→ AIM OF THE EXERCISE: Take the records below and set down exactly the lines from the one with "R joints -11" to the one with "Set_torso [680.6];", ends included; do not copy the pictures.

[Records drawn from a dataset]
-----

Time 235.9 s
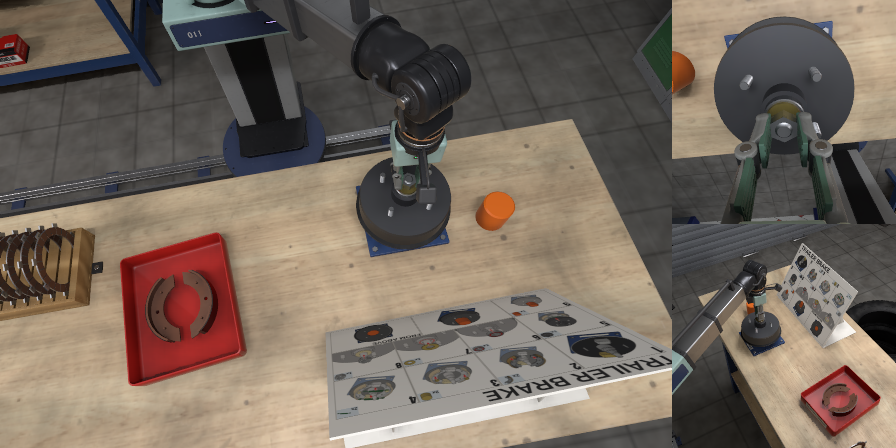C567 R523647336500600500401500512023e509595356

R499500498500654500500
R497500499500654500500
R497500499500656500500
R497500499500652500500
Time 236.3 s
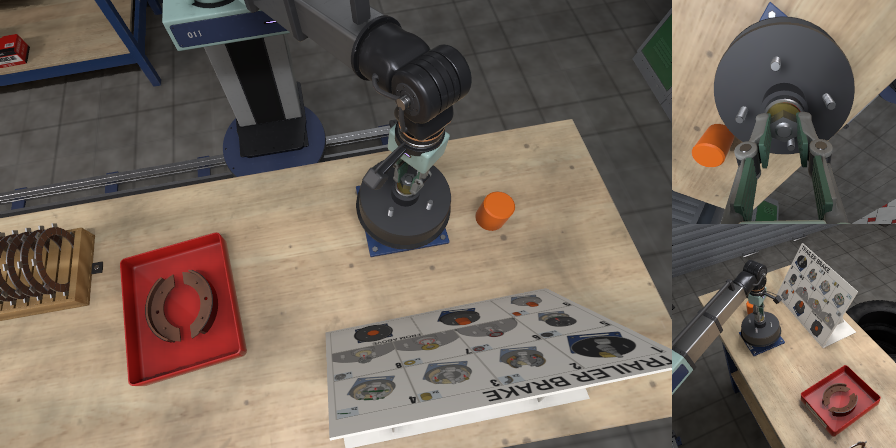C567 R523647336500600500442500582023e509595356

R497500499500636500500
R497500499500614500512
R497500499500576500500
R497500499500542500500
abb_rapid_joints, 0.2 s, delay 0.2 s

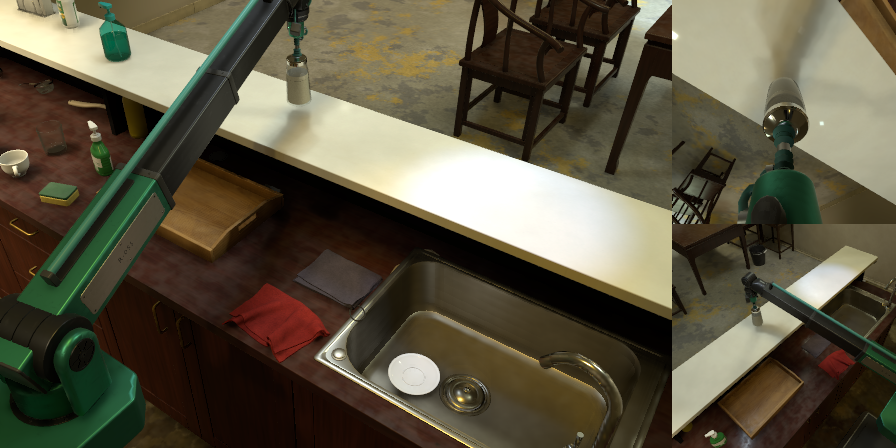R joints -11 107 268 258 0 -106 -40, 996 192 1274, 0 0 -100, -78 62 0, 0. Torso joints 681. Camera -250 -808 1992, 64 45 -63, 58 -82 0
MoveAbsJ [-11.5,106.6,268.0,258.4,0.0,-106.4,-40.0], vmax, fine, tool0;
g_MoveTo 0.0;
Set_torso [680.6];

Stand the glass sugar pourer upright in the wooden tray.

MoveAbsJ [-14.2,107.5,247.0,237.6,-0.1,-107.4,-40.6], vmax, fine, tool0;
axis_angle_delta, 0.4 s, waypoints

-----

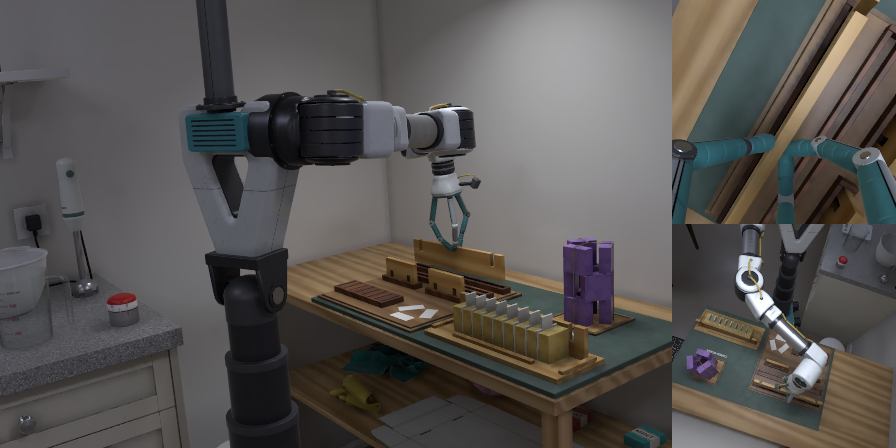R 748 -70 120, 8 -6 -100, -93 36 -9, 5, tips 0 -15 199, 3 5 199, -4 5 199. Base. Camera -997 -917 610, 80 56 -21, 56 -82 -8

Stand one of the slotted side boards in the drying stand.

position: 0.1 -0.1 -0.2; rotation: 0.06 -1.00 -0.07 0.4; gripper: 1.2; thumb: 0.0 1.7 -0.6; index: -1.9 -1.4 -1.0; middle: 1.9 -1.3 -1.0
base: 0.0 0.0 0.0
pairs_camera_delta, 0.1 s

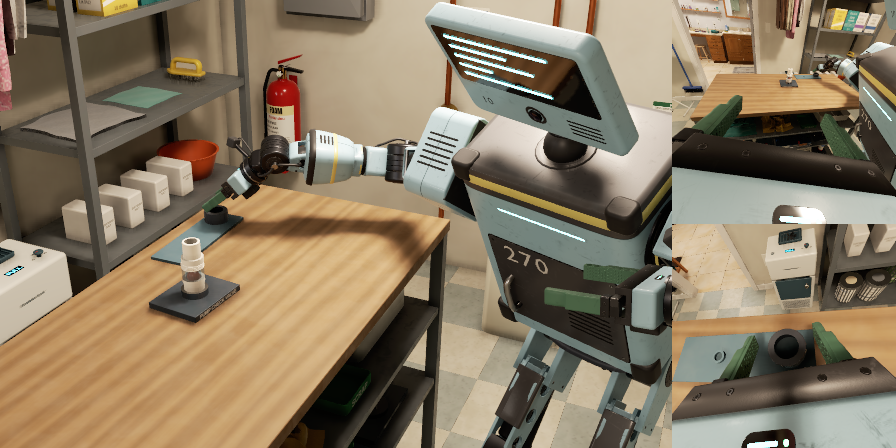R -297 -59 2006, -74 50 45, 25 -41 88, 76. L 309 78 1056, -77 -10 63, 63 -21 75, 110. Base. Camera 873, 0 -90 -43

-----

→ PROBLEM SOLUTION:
R joints -11 107 268 258 0 -106 -40, 996 192 1274, 0 0 -100, -78 62 0, 0. Torso joints 681. Camera -250 -808 1992, 64 45 -63, 58 -82 0
MoveAbsJ [-11.5,106.6,268.0,258.4,0.0,-106.4,-40.0], vmax, fine, tool0;
g_MoveTo 0.0;
Set_torso [680.6];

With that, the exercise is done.